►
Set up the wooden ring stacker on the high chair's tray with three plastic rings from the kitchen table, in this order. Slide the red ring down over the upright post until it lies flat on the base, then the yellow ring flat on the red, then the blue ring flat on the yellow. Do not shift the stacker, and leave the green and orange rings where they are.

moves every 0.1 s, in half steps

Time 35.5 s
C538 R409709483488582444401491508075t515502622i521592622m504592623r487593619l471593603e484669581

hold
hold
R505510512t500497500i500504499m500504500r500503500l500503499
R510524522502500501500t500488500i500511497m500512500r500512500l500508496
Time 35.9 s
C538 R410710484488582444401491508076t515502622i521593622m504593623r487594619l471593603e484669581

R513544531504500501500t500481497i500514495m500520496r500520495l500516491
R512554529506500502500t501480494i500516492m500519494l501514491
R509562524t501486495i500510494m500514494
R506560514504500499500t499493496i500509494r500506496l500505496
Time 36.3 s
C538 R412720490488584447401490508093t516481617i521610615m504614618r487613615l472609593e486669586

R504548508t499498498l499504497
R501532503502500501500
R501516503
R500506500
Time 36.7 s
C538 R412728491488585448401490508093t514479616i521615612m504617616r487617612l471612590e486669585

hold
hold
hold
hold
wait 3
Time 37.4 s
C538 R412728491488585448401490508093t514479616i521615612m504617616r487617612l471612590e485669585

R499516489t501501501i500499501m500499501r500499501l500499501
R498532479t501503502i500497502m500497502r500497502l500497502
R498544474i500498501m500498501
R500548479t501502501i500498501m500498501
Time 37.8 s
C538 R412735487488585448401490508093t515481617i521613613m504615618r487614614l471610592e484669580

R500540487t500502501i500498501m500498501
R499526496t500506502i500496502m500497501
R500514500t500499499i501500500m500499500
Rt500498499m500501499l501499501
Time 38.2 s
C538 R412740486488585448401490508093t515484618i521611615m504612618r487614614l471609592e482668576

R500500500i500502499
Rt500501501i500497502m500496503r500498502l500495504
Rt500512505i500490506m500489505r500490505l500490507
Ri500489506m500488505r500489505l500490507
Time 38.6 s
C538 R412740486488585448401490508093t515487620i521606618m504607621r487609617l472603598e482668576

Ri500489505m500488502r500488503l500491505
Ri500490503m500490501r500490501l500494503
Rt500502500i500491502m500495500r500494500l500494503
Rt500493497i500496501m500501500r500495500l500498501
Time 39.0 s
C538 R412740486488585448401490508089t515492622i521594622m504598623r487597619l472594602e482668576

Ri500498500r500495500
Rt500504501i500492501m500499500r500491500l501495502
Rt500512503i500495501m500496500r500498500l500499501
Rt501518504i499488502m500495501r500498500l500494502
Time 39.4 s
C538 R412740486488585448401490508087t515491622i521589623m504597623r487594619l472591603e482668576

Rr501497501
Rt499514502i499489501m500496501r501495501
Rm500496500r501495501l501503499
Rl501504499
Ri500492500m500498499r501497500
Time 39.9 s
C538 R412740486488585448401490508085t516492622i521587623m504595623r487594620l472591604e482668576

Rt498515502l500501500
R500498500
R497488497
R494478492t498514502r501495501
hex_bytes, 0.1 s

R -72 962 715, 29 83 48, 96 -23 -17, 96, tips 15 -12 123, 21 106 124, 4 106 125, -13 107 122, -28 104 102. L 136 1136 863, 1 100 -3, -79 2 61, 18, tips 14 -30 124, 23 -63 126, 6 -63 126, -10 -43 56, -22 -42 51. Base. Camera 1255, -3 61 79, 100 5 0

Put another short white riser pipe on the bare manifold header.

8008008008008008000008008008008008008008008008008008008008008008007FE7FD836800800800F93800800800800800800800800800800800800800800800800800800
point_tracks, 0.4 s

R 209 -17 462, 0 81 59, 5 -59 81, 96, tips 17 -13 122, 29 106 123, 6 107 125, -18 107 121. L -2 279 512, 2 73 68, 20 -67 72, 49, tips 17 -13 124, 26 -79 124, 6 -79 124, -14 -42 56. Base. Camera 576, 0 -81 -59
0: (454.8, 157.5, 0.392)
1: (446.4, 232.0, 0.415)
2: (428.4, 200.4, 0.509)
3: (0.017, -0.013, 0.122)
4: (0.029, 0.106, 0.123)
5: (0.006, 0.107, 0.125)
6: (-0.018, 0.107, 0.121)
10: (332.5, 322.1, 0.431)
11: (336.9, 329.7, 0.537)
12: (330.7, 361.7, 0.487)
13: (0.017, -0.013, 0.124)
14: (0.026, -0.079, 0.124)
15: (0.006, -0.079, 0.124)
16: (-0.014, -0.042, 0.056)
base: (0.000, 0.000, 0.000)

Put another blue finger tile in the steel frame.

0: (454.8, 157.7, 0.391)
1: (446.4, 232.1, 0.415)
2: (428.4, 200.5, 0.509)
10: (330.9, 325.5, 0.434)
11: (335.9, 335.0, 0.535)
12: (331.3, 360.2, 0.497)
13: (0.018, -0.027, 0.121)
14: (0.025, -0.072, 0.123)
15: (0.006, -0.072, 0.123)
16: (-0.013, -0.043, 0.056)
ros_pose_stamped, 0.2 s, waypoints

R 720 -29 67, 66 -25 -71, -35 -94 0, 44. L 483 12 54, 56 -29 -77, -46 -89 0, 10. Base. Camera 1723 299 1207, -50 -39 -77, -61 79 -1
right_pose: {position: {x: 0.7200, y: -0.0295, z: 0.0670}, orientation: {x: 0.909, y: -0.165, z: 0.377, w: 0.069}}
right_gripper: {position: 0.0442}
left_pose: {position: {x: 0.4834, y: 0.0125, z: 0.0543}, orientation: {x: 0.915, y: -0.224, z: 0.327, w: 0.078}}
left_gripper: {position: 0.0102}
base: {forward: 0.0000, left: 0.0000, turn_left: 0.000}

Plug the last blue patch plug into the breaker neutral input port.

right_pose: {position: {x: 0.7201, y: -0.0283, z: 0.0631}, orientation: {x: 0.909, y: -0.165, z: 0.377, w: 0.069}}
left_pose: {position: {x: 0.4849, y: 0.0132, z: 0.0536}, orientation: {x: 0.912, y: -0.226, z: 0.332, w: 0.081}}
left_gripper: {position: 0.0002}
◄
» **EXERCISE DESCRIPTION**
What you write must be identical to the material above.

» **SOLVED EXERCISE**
Set up the wooden ring stacker on the high chair's tray with three plastic rings from the kitchen table, in this order. Slide the red ring down over the upright post until it lies flat on the base, then the yellow ring flat on the red, then the blue ring flat on the yellow. Do not shift the stacker, and leave the green and orange rings where they are.

moves every 0.1 s, in half steps

Time 35.5 s
C538 R409709483488582444401491508075t515502622i521592622m504592623r487593619l471593603e484669581

hold
hold
R505510512t500497500i500504499m500504500r500503500l500503499
R510524522502500501500t500488500i500511497m500512500r500512500l500508496
Time 35.9 s
C538 R410710484488582444401491508076t515502622i521593622m504593623r487594619l471593603e484669581

R513544531504500501500t500481497i500514495m500520496r500520495l500516491
R512554529506500502500t501480494i500516492m500519494l501514491
R509562524t501486495i500510494m500514494
R506560514504500499500t499493496i500509494r500506496l500505496
Time 36.3 s
C538 R412720490488584447401490508093t516481617i521610615m504614618r487613615l472609593e486669586

R504548508t499498498l499504497
R501532503502500501500
R501516503
R500506500
Time 36.7 s
C538 R412728491488585448401490508093t514479616i521615612m504617616r487617612l471612590e486669585

hold
hold
hold
hold
wait 3
Time 37.4 s
C538 R412728491488585448401490508093t514479616i521615612m504617616r487617612l471612590e485669585

R499516489t501501501i500499501m500499501r500499501l500499501
R498532479t501503502i500497502m500497502r500497502l500497502
R498544474i500498501m500498501
R500548479t501502501i500498501m500498501
Time 37.8 s
C538 R412735487488585448401490508093t515481617i521613613m504615618r487614614l471610592e484669580

R500540487t500502501i500498501m500498501
R499526496t500506502i500496502m500497501
R500514500t500499499i501500500m500499500
Rt500498499m500501499l501499501
Time 38.2 s
C538 R412740486488585448401490508093t515484618i521611615m504612618r487614614l471609592e482668576

R500500500i500502499
Rt500501501i500497502m500496503r500498502l500495504
Rt500512505i500490506m500489505r500490505l500490507
Ri500489506m500488505r500489505l500490507
Time 38.6 s
C538 R412740486488585448401490508093t515487620i521606618m504607621r487609617l472603598e482668576

Ri500489505m500488502r500488503l500491505
Ri500490503m500490501r500490501l500494503
Rt500502500i500491502m500495500r500494500l500494503
Rt500493497i500496501m500501500r500495500l500498501
Time 39.0 s
C538 R412740486488585448401490508089t515492622i521594622m504598623r487597619l472594602e482668576

Ri500498500r500495500
Rt500504501i500492501m500499500r500491500l501495502
Rt500512503i500495501m500496500r500498500l500499501
Rt501518504i499488502m500495501r500498500l500494502
Time 39.4 s
C538 R412740486488585448401490508087t515491622i521589623m504597623r487594619l472591603e482668576

Rr501497501
Rt499514502i499489501m500496501r501495501
Rm500496500r501495501l501503499
Rl501504499
Ri500492500m500498499r501497500
Time 39.9 s
C538 R412740486488585448401490508085t516492622i521587623m504595623r487594620l472591604e482668576

Rt498515502l500501500
R500498500
R497488497
R494478492t498514502r501495501
hex_bytes, 0.1 s

R -72 962 715, 29 83 48, 96 -23 -17, 96, tips 15 -12 123, 21 106 124, 4 106 125, -13 107 122, -28 104 102. L 136 1136 863, 1 100 -3, -79 2 61, 18, tips 14 -30 124, 23 -63 126, 6 -63 126, -10 -43 56, -22 -42 51. Base. Camera 1255, -3 61 79, 100 5 0

Put another short white riser pipe on the bare manifold header.

8008008008008008000008008008008008008008008008008008008008008008007FE7FD836800800800F93800800800800800800800800800800800800800800800800800800
point_tracks, 0.4 s

R 209 -17 462, 0 81 59, 5 -59 81, 96, tips 17 -13 122, 29 106 123, 6 107 125, -18 107 121. L -2 279 512, 2 73 68, 20 -67 72, 49, tips 17 -13 124, 26 -79 124, 6 -79 124, -14 -42 56. Base. Camera 576, 0 -81 -59
0: (454.8, 157.5, 0.392)
1: (446.4, 232.0, 0.415)
2: (428.4, 200.4, 0.509)
3: (0.017, -0.013, 0.122)
4: (0.029, 0.106, 0.123)
5: (0.006, 0.107, 0.125)
6: (-0.018, 0.107, 0.121)
10: (332.5, 322.1, 0.431)
11: (336.9, 329.7, 0.537)
12: (330.7, 361.7, 0.487)
13: (0.017, -0.013, 0.124)
14: (0.026, -0.079, 0.124)
15: (0.006, -0.079, 0.124)
16: (-0.014, -0.042, 0.056)
base: (0.000, 0.000, 0.000)

Put another blue finger tile in the steel frame.

0: (454.8, 157.7, 0.391)
1: (446.4, 232.1, 0.415)
2: (428.4, 200.5, 0.509)
10: (330.9, 325.5, 0.434)
11: (335.9, 335.0, 0.535)
12: (331.3, 360.2, 0.497)
13: (0.018, -0.027, 0.121)
14: (0.025, -0.072, 0.123)
15: (0.006, -0.072, 0.123)
16: (-0.013, -0.043, 0.056)
ros_pose_stamped, 0.2 s, waypoints

R 720 -29 67, 66 -25 -71, -35 -94 0, 44. L 483 12 54, 56 -29 -77, -46 -89 0, 10. Base. Camera 1723 299 1207, -50 -39 -77, -61 79 -1
right_pose: {position: {x: 0.7200, y: -0.0295, z: 0.0670}, orientation: {x: 0.909, y: -0.165, z: 0.377, w: 0.069}}
right_gripper: {position: 0.0442}
left_pose: {position: {x: 0.4834, y: 0.0125, z: 0.0543}, orientation: {x: 0.915, y: -0.224, z: 0.327, w: 0.078}}
left_gripper: {position: 0.0102}
base: {forward: 0.0000, left: 0.0000, turn_left: 0.000}

Plug the last blue patch plug into the breaker neutral input port.

right_pose: {position: {x: 0.7201, y: -0.0283, z: 0.0631}, orientation: {x: 0.909, y: -0.165, z: 0.377, w: 0.069}}
left_pose: {position: {x: 0.4849, y: 0.0132, z: 0.0536}, orientation: {x: 0.912, y: -0.226, z: 0.332, w: 0.081}}
left_gripper: {position: 0.0002}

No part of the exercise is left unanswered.